Although Candid relies on technology to create the entire customer experience, it isn’t a tech company. It couldn’t succeed as a business if people didn’t end up with straighter teeth. And its competitors are orthodontists, not, say, data science companies.
Using technology and tech platforms can make growth faster and less capital intensive. And technology may improve customer experience. For Stitch Fix, technology does both. Sophisticated algorithms help advise stylists on what clothes to offer customers, making it cost-effective to provide personalized styling for busy shoppers who can’t afford the personal shopper experience at high-end department stores. But Stitch Fix calls itself an online styling service, not a platform or some other jargony term.
Contrast that with WeWork. The company’s ill-fated prospectus (under the name We Company) used the word technology more than 100 times, according to the Washington Post. Former WeWork chief product officer Shiva Rajaraman told TechCrunch that the company was “moving toward [becoming] a Google Analytics for space.” WeWork aimed to attract gig workers and pitched the vision that it was building community and changing the way people lived, not merely where they worked. Before he was bought out, WeWork founder Adam Neumann made grandiose claims that the company would “elevate the world’s consciousness.” No. WeWork’s business was renting and subletting cubicles and conference rooms to gig workers, startups, and big companies that needed some temporary office space. Little surprise that when WeWork recently appointed a permanent CEO, it went for someone with deep real estate experience: Sandeep Mathrani, former CEO of Brookfield Properties’ retail group.

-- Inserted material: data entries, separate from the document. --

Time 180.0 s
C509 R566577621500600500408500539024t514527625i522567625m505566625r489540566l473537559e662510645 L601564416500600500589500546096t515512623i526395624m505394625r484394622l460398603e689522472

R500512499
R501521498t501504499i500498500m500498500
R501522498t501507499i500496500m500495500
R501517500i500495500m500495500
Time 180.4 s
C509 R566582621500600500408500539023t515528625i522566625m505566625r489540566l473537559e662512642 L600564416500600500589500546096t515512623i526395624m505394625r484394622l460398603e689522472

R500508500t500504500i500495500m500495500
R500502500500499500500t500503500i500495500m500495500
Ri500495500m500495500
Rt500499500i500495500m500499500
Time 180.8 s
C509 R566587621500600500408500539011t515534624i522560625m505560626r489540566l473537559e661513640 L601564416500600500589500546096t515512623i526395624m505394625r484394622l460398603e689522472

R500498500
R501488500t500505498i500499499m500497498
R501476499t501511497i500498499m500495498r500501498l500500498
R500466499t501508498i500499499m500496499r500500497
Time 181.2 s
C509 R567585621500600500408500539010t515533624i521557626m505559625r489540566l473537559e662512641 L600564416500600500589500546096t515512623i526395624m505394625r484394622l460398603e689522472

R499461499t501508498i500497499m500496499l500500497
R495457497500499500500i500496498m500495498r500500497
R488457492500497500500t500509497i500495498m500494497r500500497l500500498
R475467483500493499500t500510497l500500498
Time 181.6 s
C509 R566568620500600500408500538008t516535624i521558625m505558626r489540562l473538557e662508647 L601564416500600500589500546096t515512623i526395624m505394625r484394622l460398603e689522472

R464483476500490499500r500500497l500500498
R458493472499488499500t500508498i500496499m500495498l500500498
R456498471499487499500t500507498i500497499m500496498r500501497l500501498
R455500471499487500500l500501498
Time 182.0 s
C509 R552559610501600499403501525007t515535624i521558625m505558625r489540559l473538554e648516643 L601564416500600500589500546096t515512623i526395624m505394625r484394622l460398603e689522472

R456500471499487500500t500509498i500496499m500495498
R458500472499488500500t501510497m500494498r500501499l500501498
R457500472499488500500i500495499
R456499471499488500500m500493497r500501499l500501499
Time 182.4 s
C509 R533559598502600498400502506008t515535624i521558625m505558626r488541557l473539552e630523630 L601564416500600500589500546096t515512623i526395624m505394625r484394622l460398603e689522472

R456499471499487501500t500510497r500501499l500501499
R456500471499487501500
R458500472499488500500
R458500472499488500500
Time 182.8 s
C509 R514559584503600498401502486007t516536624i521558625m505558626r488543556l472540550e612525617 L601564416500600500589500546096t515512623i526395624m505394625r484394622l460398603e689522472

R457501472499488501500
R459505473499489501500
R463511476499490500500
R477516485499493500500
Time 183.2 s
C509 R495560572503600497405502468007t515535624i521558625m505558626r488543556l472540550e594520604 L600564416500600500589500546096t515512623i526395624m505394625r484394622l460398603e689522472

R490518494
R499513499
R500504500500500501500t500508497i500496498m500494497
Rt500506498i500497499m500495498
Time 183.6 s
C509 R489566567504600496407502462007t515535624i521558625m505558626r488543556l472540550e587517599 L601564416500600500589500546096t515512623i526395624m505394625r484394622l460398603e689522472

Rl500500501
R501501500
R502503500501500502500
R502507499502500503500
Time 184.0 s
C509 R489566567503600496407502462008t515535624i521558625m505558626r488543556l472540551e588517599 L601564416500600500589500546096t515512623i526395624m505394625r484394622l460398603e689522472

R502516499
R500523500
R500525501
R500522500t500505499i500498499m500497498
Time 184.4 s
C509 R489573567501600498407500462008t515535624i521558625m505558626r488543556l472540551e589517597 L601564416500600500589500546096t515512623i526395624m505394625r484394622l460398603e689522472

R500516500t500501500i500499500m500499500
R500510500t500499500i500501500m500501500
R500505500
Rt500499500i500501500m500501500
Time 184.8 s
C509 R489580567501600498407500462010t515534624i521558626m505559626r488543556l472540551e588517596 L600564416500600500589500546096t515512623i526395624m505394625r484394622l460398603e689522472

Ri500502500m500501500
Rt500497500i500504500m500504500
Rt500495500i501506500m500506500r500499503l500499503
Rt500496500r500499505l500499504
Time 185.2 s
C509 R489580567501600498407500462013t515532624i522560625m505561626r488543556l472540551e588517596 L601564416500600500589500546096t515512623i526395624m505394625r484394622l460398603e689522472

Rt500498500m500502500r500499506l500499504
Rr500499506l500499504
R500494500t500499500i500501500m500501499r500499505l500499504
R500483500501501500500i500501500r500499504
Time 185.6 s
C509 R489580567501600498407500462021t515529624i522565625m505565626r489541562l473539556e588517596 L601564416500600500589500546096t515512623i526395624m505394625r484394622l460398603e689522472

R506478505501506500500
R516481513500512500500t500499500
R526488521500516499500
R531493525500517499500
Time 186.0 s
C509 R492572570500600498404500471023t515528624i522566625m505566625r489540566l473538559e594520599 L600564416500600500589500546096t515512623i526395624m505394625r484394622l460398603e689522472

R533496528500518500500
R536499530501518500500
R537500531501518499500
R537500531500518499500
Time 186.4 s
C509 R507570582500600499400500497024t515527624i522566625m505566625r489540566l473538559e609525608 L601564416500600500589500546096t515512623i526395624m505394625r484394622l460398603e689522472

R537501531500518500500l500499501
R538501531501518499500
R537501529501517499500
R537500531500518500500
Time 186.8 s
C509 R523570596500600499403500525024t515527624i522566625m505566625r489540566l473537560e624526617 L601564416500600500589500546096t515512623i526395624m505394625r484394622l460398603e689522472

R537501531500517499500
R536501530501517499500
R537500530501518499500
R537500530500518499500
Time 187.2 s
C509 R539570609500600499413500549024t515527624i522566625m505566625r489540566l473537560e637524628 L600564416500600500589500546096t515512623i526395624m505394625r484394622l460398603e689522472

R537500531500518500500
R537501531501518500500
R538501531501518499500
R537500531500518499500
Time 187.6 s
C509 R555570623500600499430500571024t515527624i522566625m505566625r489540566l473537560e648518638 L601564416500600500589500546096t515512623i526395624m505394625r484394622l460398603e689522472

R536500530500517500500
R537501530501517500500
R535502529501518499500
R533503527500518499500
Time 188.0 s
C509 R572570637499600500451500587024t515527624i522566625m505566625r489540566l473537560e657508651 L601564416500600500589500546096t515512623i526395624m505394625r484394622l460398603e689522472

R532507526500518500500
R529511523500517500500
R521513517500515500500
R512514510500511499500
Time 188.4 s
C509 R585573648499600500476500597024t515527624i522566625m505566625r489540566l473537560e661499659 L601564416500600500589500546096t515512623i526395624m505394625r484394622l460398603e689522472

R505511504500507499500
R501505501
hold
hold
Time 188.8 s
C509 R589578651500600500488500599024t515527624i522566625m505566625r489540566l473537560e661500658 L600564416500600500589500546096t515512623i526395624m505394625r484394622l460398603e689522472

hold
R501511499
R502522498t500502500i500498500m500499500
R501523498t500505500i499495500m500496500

WeWork’s closest competitor is probably Regus. Unlike WeWork, Regus doesn’t aspire to change people’s lives or save the planet, let alone be a tech company. It provides an upscale and professional temporary working environment. You’re less likely to find the hoodie-wearing crowd at Regus; look instead for khaki-clad men and casually but smartly dressed women. Look again and you’ll see US$3.5 billion in revenue and $485 million in EBITDA for parent company IWG.
Being powered by technology, engaging with customers exclusively online, and avoiding personal contact with humans does not a tech company make. Nor does the label tech company — deserved or otherwise — carry or imbue cachet. Companies should embrace their identities, not try to come up with alternative ones.